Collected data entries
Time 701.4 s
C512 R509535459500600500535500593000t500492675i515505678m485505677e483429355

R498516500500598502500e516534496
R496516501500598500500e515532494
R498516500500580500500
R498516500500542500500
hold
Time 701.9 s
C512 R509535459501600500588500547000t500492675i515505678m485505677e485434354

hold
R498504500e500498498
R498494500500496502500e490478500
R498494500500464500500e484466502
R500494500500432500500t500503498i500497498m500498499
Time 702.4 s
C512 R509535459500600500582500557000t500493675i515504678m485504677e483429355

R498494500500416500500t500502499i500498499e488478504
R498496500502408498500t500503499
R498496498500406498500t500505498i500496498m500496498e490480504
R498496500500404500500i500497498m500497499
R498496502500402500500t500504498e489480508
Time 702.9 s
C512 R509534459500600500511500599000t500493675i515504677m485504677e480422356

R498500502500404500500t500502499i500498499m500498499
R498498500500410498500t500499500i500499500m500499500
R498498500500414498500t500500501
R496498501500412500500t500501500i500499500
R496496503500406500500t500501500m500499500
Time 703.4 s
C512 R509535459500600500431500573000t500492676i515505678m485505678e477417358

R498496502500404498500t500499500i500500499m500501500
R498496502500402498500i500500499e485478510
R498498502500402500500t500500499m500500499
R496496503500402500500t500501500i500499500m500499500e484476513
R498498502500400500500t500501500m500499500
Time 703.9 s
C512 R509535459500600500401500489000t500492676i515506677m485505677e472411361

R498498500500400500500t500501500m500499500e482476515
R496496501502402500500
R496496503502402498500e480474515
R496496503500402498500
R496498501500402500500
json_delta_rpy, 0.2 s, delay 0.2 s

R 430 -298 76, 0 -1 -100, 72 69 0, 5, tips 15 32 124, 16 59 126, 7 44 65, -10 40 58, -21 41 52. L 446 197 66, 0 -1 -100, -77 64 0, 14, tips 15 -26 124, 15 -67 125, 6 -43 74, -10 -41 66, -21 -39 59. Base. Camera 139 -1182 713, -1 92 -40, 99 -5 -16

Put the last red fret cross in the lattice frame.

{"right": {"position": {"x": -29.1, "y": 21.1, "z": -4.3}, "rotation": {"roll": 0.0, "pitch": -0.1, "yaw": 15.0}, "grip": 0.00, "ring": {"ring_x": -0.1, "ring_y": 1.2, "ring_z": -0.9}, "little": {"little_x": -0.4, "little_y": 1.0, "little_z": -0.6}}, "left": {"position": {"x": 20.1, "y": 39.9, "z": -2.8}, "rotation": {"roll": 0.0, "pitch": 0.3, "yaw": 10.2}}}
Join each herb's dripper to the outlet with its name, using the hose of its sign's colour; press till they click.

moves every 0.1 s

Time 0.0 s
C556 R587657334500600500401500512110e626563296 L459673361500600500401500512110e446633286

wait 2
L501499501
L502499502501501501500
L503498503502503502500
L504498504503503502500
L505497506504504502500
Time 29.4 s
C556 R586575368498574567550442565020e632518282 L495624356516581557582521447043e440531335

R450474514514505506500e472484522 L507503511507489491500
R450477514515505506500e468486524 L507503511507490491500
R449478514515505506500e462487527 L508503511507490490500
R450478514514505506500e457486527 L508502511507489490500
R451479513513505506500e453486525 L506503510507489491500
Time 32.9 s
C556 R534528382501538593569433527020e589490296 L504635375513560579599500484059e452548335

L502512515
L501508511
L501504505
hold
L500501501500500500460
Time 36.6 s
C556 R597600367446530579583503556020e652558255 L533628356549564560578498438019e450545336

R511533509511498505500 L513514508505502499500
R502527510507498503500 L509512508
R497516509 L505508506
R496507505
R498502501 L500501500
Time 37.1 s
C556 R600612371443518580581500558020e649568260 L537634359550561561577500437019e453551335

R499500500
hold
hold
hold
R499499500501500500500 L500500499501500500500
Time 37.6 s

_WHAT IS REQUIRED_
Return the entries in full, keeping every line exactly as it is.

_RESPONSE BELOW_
Time 701.4 s
C512 R509535459500600500535500593000t500492675i515505678m485505677e483429355

R498516500500598502500e516534496
R496516501500598500500e515532494
R498516500500580500500
R498516500500542500500
hold
Time 701.9 s
C512 R509535459501600500588500547000t500492675i515505678m485505677e485434354

hold
R498504500e500498498
R498494500500496502500e490478500
R498494500500464500500e484466502
R500494500500432500500t500503498i500497498m500498499
Time 702.4 s
C512 R509535459500600500582500557000t500493675i515504678m485504677e483429355

R498494500500416500500t500502499i500498499e488478504
R498496500502408498500t500503499
R498496498500406498500t500505498i500496498m500496498e490480504
R498496500500404500500i500497498m500497499
R498496502500402500500t500504498e489480508
Time 702.9 s
C512 R509534459500600500511500599000t500493675i515504677m485504677e480422356

R498500502500404500500t500502499i500498499m500498499
R498498500500410498500t500499500i500499500m500499500
R498498500500414498500t500500501
R496498501500412500500t500501500i500499500
R496496503500406500500t500501500m500499500
Time 703.4 s
C512 R509535459500600500431500573000t500492676i515505678m485505678e477417358

R498496502500404498500t500499500i500500499m500501500
R498496502500402498500i500500499e485478510
R498498502500402500500t500500499m500500499
R496496503500402500500t500501500i500499500m500499500e484476513
R498498502500400500500t500501500m500499500
Time 703.9 s
C512 R509535459500600500401500489000t500492676i515506677m485505677e472411361

R498498500500400500500t500501500m500499500e482476515
R496496501502402500500
R496496503502402498500e480474515
R496496503500402498500
R496498501500402500500
json_delta_rpy, 0.2 s, delay 0.2 s

R 430 -298 76, 0 -1 -100, 72 69 0, 5, tips 15 32 124, 16 59 126, 7 44 65, -10 40 58, -21 41 52. L 446 197 66, 0 -1 -100, -77 64 0, 14, tips 15 -26 124, 15 -67 125, 6 -43 74, -10 -41 66, -21 -39 59. Base. Camera 139 -1182 713, -1 92 -40, 99 -5 -16

Put the last red fret cross in the lattice frame.

{"right": {"position": {"x": -29.1, "y": 21.1, "z": -4.3}, "rotation": {"roll": 0.0, "pitch": -0.1, "yaw": 15.0}, "grip": 0.00, "ring": {"ring_x": -0.1, "ring_y": 1.2, "ring_z": -0.9}, "little": {"little_x": -0.4, "little_y": 1.0, "little_z": -0.6}}, "left": {"position": {"x": 20.1, "y": 39.9, "z": -2.8}, "rotation": {"roll": 0.0, "pitch": 0.3, "yaw": 10.2}}}
Join each herb's dripper to the outlet with its name, using the hose of its sign's colour; press till they click.

moves every 0.1 s

Time 0.0 s
C556 R587657334500600500401500512110e626563296 L459673361500600500401500512110e446633286

wait 2
L501499501
L502499502501501501500
L503498503502503502500
L504498504503503502500
L505497506504504502500
Time 29.4 s
C556 R586575368498574567550442565020e632518282 L495624356516581557582521447043e440531335

R450474514514505506500e472484522 L507503511507489491500
R450477514515505506500e468486524 L507503511507490491500
R449478514515505506500e462487527 L508503511507490490500
R450478514514505506500e457486527 L508502511507489490500
R451479513513505506500e453486525 L506503510507489491500
Time 32.9 s
C556 R534528382501538593569433527020e589490296 L504635375513560579599500484059e452548335

L502512515
L501508511
L501504505
hold
L500501501500500500460
Time 36.6 s
C556 R597600367446530579583503556020e652558255 L533628356549564560578498438019e450545336

R511533509511498505500 L513514508505502499500
R502527510507498503500 L509512508
R497516509 L505508506
R496507505
R498502501 L500501500
Time 37.1 s
C556 R600612371443518580581500558020e649568260 L537634359550561561577500437019e453551335

R499500500
hold
hold
hold
R499499500501500500500 L500500499501500500500
Time 37.6 s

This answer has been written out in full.